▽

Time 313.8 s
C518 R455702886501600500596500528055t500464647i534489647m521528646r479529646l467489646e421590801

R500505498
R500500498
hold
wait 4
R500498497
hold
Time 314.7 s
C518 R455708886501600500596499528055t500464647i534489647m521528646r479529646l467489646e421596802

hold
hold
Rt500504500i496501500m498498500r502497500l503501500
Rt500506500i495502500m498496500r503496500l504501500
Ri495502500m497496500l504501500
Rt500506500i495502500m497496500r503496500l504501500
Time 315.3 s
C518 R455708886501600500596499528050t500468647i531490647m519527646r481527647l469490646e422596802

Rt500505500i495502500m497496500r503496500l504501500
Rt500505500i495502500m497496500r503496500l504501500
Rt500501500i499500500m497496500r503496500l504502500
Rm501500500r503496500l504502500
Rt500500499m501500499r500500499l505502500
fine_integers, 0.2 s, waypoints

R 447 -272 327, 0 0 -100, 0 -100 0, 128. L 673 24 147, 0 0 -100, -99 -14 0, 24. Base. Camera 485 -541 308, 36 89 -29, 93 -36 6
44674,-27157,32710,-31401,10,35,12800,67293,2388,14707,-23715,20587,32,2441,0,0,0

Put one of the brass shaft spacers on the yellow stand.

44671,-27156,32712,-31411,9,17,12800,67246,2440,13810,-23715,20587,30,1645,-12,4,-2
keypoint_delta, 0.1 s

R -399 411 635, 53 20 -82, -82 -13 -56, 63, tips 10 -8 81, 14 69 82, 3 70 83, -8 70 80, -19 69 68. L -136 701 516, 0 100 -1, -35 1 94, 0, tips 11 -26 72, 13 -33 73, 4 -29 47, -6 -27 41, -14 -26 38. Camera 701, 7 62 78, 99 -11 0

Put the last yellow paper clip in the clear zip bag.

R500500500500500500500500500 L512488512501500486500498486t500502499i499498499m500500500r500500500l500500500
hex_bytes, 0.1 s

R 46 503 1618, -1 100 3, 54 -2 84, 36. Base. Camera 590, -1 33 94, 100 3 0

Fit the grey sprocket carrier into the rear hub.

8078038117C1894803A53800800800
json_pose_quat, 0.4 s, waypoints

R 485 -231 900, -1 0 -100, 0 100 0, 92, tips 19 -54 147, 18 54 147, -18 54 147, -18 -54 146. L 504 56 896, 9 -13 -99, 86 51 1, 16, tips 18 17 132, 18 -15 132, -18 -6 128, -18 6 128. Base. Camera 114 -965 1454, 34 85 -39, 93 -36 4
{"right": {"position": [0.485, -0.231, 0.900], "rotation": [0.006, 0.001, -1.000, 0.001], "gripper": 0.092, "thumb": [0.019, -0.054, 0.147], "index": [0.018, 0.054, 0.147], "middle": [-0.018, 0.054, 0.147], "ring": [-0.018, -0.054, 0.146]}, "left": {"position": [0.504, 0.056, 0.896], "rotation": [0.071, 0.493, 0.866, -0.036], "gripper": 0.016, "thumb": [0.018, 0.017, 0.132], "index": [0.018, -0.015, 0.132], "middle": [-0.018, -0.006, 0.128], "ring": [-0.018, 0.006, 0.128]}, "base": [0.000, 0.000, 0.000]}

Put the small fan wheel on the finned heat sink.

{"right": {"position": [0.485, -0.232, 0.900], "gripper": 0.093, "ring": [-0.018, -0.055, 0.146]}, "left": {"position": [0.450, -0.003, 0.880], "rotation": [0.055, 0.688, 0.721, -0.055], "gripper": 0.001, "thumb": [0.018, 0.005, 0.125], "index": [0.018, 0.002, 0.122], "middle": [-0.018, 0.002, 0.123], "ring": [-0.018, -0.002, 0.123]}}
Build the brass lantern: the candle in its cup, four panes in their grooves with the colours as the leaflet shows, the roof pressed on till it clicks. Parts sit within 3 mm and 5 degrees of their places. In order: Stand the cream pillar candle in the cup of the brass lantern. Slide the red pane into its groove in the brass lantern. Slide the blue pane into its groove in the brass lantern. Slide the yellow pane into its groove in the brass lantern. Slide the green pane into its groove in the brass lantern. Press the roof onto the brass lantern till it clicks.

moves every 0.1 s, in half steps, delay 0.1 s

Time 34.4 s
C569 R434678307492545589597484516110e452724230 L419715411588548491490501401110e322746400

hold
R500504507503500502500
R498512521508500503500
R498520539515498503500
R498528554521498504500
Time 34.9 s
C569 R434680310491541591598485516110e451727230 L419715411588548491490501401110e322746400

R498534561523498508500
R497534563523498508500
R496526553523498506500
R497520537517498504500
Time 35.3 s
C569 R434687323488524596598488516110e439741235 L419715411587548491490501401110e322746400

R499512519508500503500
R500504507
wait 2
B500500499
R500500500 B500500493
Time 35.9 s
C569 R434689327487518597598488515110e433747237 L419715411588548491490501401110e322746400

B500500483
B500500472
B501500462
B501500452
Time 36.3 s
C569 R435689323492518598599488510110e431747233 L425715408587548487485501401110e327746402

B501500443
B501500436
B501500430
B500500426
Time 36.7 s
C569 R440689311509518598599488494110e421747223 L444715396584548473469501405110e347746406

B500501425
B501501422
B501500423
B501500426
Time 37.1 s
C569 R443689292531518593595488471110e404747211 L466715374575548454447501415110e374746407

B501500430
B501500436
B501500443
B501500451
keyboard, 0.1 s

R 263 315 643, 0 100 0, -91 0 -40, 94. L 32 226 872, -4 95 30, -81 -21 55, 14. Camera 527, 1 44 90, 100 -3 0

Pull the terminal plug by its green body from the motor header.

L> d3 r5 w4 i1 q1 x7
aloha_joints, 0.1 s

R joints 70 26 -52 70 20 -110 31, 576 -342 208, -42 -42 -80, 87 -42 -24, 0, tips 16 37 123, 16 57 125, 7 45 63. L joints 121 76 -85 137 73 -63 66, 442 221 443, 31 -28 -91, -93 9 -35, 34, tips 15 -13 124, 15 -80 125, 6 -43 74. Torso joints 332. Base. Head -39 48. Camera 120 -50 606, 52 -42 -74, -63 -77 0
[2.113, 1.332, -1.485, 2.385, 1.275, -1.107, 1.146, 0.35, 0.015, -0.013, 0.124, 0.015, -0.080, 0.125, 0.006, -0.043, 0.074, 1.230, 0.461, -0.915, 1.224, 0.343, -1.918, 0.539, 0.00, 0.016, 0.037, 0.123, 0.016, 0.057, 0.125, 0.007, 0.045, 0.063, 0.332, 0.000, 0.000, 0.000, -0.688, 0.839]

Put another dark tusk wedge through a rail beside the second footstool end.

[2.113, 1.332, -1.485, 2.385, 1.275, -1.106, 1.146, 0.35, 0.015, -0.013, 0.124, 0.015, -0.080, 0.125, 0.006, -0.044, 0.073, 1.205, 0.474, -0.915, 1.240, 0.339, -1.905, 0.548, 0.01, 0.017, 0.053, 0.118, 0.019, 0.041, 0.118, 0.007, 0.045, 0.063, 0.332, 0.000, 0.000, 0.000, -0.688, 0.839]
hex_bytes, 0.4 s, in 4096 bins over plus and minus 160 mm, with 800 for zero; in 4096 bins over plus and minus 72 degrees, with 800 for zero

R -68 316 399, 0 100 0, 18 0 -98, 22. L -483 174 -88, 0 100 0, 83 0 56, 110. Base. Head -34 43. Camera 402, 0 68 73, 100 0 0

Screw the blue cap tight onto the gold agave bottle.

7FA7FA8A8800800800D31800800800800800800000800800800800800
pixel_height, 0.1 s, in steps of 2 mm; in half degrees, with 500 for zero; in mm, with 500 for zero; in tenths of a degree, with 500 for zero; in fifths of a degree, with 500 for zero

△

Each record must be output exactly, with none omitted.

Time 313.8 s
C518 R455702886501600500596500528055t500464647i534489647m521528646r479529646l467489646e421590801

R500505498
R500500498
hold
wait 4
R500498497
hold
Time 314.7 s
C518 R455708886501600500596499528055t500464647i534489647m521528646r479529646l467489646e421596802

hold
hold
Rt500504500i496501500m498498500r502497500l503501500
Rt500506500i495502500m498496500r503496500l504501500
Ri495502500m497496500l504501500
Rt500506500i495502500m497496500r503496500l504501500
Time 315.3 s
C518 R455708886501600500596499528050t500468647i531490647m519527646r481527647l469490646e422596802

Rt500505500i495502500m497496500r503496500l504501500
Rt500505500i495502500m497496500r503496500l504501500
Rt500501500i499500500m497496500r503496500l504502500
Rm501500500r503496500l504502500
Rt500500499m501500499r500500499l505502500
fine_integers, 0.2 s, waypoints

R 447 -272 327, 0 0 -100, 0 -100 0, 128. L 673 24 147, 0 0 -100, -99 -14 0, 24. Base. Camera 485 -541 308, 36 89 -29, 93 -36 6
44674,-27157,32710,-31401,10,35,12800,67293,2388,14707,-23715,20587,32,2441,0,0,0

Put one of the brass shaft spacers on the yellow stand.

44671,-27156,32712,-31411,9,17,12800,67246,2440,13810,-23715,20587,30,1645,-12,4,-2
keypoint_delta, 0.1 s

R -399 411 635, 53 20 -82, -82 -13 -56, 63, tips 10 -8 81, 14 69 82, 3 70 83, -8 70 80, -19 69 68. L -136 701 516, 0 100 -1, -35 1 94, 0, tips 11 -26 72, 13 -33 73, 4 -29 47, -6 -27 41, -14 -26 38. Camera 701, 7 62 78, 99 -11 0

Put the last yellow paper clip in the clear zip bag.

R500500500500500500500500500 L512488512501500486500498486t500502499i499498499m500500500r500500500l500500500
hex_bytes, 0.1 s

R 46 503 1618, -1 100 3, 54 -2 84, 36. Base. Camera 590, -1 33 94, 100 3 0

Fit the grey sprocket carrier into the rear hub.

8078038117C1894803A53800800800
json_pose_quat, 0.4 s, waypoints

R 485 -231 900, -1 0 -100, 0 100 0, 92, tips 19 -54 147, 18 54 147, -18 54 147, -18 -54 146. L 504 56 896, 9 -13 -99, 86 51 1, 16, tips 18 17 132, 18 -15 132, -18 -6 128, -18 6 128. Base. Camera 114 -965 1454, 34 85 -39, 93 -36 4
{"right": {"position": [0.485, -0.231, 0.900], "rotation": [0.006, 0.001, -1.000, 0.001], "gripper": 0.092, "thumb": [0.019, -0.054, 0.147], "index": [0.018, 0.054, 0.147], "middle": [-0.018, 0.054, 0.147], "ring": [-0.018, -0.054, 0.146]}, "left": {"position": [0.504, 0.056, 0.896], "rotation": [0.071, 0.493, 0.866, -0.036], "gripper": 0.016, "thumb": [0.018, 0.017, 0.132], "index": [0.018, -0.015, 0.132], "middle": [-0.018, -0.006, 0.128], "ring": [-0.018, 0.006, 0.128]}, "base": [0.000, 0.000, 0.000]}

Put the small fan wheel on the finned heat sink.

{"right": {"position": [0.485, -0.232, 0.900], "gripper": 0.093, "ring": [-0.018, -0.055, 0.146]}, "left": {"position": [0.450, -0.003, 0.880], "rotation": [0.055, 0.688, 0.721, -0.055], "gripper": 0.001, "thumb": [0.018, 0.005, 0.125], "index": [0.018, 0.002, 0.122], "middle": [-0.018, 0.002, 0.123], "ring": [-0.018, -0.002, 0.123]}}
Build the brass lantern: the candle in its cup, four panes in their grooves with the colours as the leaflet shows, the roof pressed on till it clicks. Parts sit within 3 mm and 5 degrees of their places. In order: Stand the cream pillar candle in the cup of the brass lantern. Slide the red pane into its groove in the brass lantern. Slide the blue pane into its groove in the brass lantern. Slide the yellow pane into its groove in the brass lantern. Slide the green pane into its groove in the brass lantern. Press the roof onto the brass lantern till it clicks.

moves every 0.1 s, in half steps, delay 0.1 s

Time 34.4 s
C569 R434678307492545589597484516110e452724230 L419715411588548491490501401110e322746400

hold
R500504507503500502500
R498512521508500503500
R498520539515498503500
R498528554521498504500
Time 34.9 s
C569 R434680310491541591598485516110e451727230 L419715411588548491490501401110e322746400

R498534561523498508500
R497534563523498508500
R496526553523498506500
R497520537517498504500
Time 35.3 s
C569 R434687323488524596598488516110e439741235 L419715411587548491490501401110e322746400

R499512519508500503500
R500504507
wait 2
B500500499
R500500500 B500500493
Time 35.9 s
C569 R434689327487518597598488515110e433747237 L419715411588548491490501401110e322746400

B500500483
B500500472
B501500462
B501500452
Time 36.3 s
C569 R435689323492518598599488510110e431747233 L425715408587548487485501401110e327746402

B501500443
B501500436
B501500430
B500500426
Time 36.7 s
C569 R440689311509518598599488494110e421747223 L444715396584548473469501405110e347746406

B500501425
B501501422
B501500423
B501500426
Time 37.1 s
C569 R443689292531518593595488471110e404747211 L466715374575548454447501415110e374746407

B501500430
B501500436
B501500443
B501500451
keyboard, 0.1 s

R 263 315 643, 0 100 0, -91 0 -40, 94. L 32 226 872, -4 95 30, -81 -21 55, 14. Camera 527, 1 44 90, 100 -3 0

Pull the terminal plug by its green body from the motor header.

L> d3 r5 w4 i1 q1 x7
aloha_joints, 0.1 s

R joints 70 26 -52 70 20 -110 31, 576 -342 208, -42 -42 -80, 87 -42 -24, 0, tips 16 37 123, 16 57 125, 7 45 63. L joints 121 76 -85 137 73 -63 66, 442 221 443, 31 -28 -91, -93 9 -35, 34, tips 15 -13 124, 15 -80 125, 6 -43 74. Torso joints 332. Base. Head -39 48. Camera 120 -50 606, 52 -42 -74, -63 -77 0
[2.113, 1.332, -1.485, 2.385, 1.275, -1.107, 1.146, 0.35, 0.015, -0.013, 0.124, 0.015, -0.080, 0.125, 0.006, -0.043, 0.074, 1.230, 0.461, -0.915, 1.224, 0.343, -1.918, 0.539, 0.00, 0.016, 0.037, 0.123, 0.016, 0.057, 0.125, 0.007, 0.045, 0.063, 0.332, 0.000, 0.000, 0.000, -0.688, 0.839]

Put another dark tusk wedge through a rail beside the second footstool end.

[2.113, 1.332, -1.485, 2.385, 1.275, -1.106, 1.146, 0.35, 0.015, -0.013, 0.124, 0.015, -0.080, 0.125, 0.006, -0.044, 0.073, 1.205, 0.474, -0.915, 1.240, 0.339, -1.905, 0.548, 0.01, 0.017, 0.053, 0.118, 0.019, 0.041, 0.118, 0.007, 0.045, 0.063, 0.332, 0.000, 0.000, 0.000, -0.688, 0.839]
hex_bytes, 0.4 s, in 4096 bins over plus and minus 160 mm, with 800 for zero; in 4096 bins over plus and minus 72 degrees, with 800 for zero

R -68 316 399, 0 100 0, 18 0 -98, 22. L -483 174 -88, 0 100 0, 83 0 56, 110. Base. Head -34 43. Camera 402, 0 68 73, 100 0 0

Screw the blue cap tight onto the gold agave bottle.

7FA7FA8A8800800800D31800800800800800800000800800800800800
pixel_height, 0.1 s, in steps of 2 mm; in half degrees, with 500 for zero; in mm, with 500 for zero; in tenths of a degree, with 500 for zero; in fifths of a degree, with 500 for zero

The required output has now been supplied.